State medium NHK WORLD gave a hint of what’s ahead:
Yoshida: Fukushima plant supply system inadequate
It has been revealed that the head of the Fukushima Daiichi plant during its nuclear accident testified about flaws in the facility’s logistic supply system.
Masao Yoshida pointed to the problems in his testimony to a government-appointed investigative panel. He later died of illness, in July last year.
The plant lost power and needed many batteries to run after the massive earthquake and tsunami.
But the head office of the plant’s operator, Tokyo Electric Power Company, delivered batteries with insufficient voltage that were too large to be easily carried. Investigative reports say most of the batteries were not used.
The Asahi Shimbun covers idiocy:
Major budget cut planned for radiation forecasting tool for nuclear accidents
The Nuclear Regulation Authority is planning a major slash in the budget for a forecasting tool for the spread of radioactive substances that was at the center of a controversy during the 2011 Fukushima nuclear accident.
The System for Prediction of Environmental Emergency Dose Information (SPEEDI) was designed to help government officials decide early on whether local residents should be evacuated.
However, a lack of information from the Fukushima No. 1 nuclear power plant made it difficult for the SPEEDI to operate as intended. Moreover, high-ranking government officials at the time, including Prime Minister Naoto Kan and Chief Cabinet Secretary Yukio Edano, were not informed of the existence of the system in the initial stages of the nuclear accident.
And from NHK WORLD, another threat:
NRA safety plan over volcano eruptions questioned
Experts on volcanoes are posing questions about the safety guidelines of Japan’s nuclear regulator in dealing with volcanic eruptions.
The Nuclear Regulation Authority, or NRA, guidelines require nuclear power plant operators to take specific actions if volcanic activity could affect operations. The actions include taking nuclear fuel out of the facilities.
The NRA approved a draft safety plan to restart two reactors at the Sendai Nuclear Power Plant which is located about 50 kilometers from an active volcano, Mt. Sakurajima, in Kagoshima Prefecture, southwestern Japan. The plant is operated by the Kyushu Electric Power Company.
The Los Angeles Times covers nuclear mystery in the good ol’ U.S.A.:
Cause of New Mexico nuclear waste accident remains a mystery
A 55-gallon drum of nuclear waste, buried in a salt shaft 2,150 feet under the New Mexico desert, violently erupted late on Feb. 14 and spewed mounds of radioactive white foam.

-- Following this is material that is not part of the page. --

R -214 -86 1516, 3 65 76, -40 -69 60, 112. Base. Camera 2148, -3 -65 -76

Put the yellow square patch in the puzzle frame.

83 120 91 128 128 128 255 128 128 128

The flowing mass, looking like whipped cream but laced with plutonium, went airborne, traveled up a ventilation duct to the surface and delivered low-level radiation doses to 21 workers.
The accident contaminated the nation’s only dump for nuclear weapons waste — previously a focus of pride for the Energy Department — and gave the nation’s elite ranks of nuclear chemists a mystery they still cannot unravel.

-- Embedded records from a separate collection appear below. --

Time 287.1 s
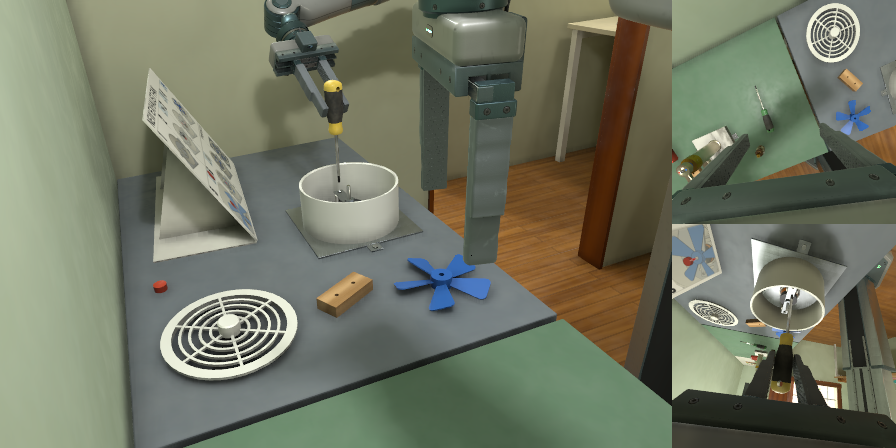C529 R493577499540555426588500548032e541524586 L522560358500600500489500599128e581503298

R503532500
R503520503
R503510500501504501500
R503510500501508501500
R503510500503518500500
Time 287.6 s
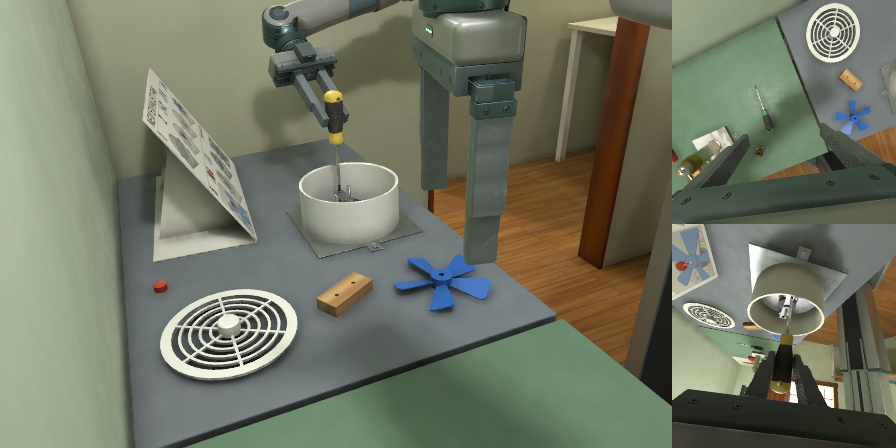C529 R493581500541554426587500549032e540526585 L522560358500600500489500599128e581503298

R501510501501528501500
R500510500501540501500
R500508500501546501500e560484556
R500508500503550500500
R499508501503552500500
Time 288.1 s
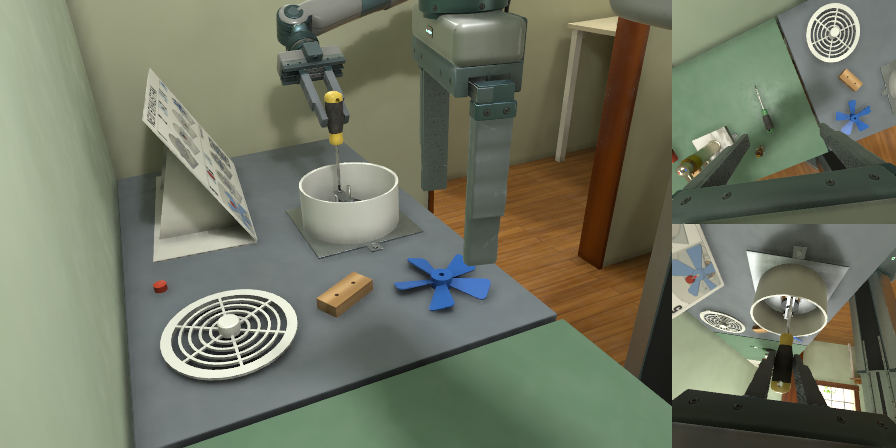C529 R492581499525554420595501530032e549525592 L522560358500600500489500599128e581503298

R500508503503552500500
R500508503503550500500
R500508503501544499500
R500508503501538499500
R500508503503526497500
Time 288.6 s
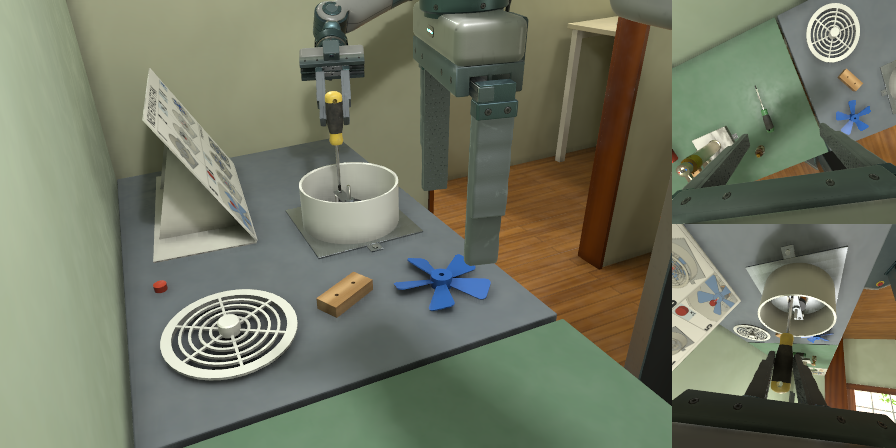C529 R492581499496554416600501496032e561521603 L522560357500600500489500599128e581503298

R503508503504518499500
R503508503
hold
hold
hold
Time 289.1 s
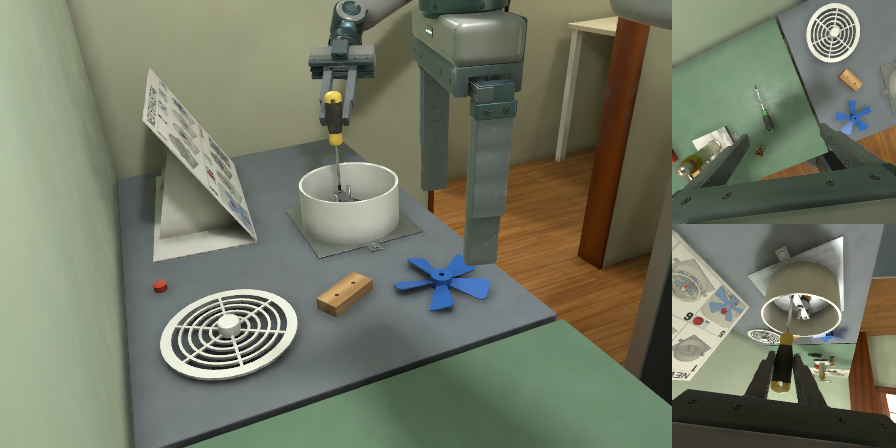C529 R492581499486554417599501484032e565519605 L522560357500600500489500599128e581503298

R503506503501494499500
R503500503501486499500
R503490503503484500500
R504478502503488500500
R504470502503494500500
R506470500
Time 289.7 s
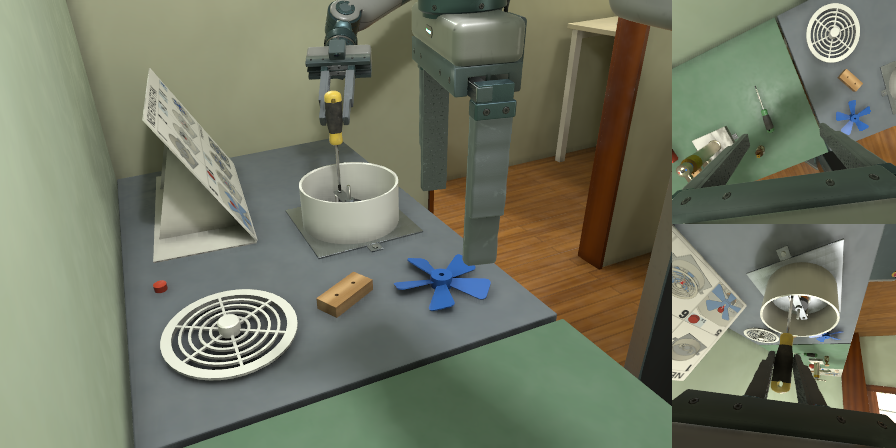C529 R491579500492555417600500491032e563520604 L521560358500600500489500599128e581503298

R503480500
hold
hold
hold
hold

Six months after the accident, the exact chemical reaction that caused the drum to burst is still not understood. Indeed, the Energy Department has been unable to precisely identify the chemical composition of the waste in the drum, a serious error in a handling process that requires careful documentation and approval of every substance packaged for a nuclear dump.
And for our final item, the noteworthy, via Reuters Health:
Prescription painkiller deaths fall in medical marijuana states
Researchers aren’t sure why, but in the 23 U.S. states where medical marijuana has been legalized, deaths from opioid overdoses have decreased by almost 25 percent, according to a new analysis.
“Most of the discussion on medical marijuana has been about its effect on individuals in terms of reducing pain or other symptoms,” said lead author Dr. Marcus Bachhuber in an email to Reuters Health. “The unique contribution of our study is the finding that medical marijuana laws and policies may have a broader impact on public health.”
California, Oregon and Washington first legalized medical marijuana before 1999, with 10 more following suit between then and 2010, the time period of the analysis. Another 10 states and Washington, D.C. adopted similar laws since 2010.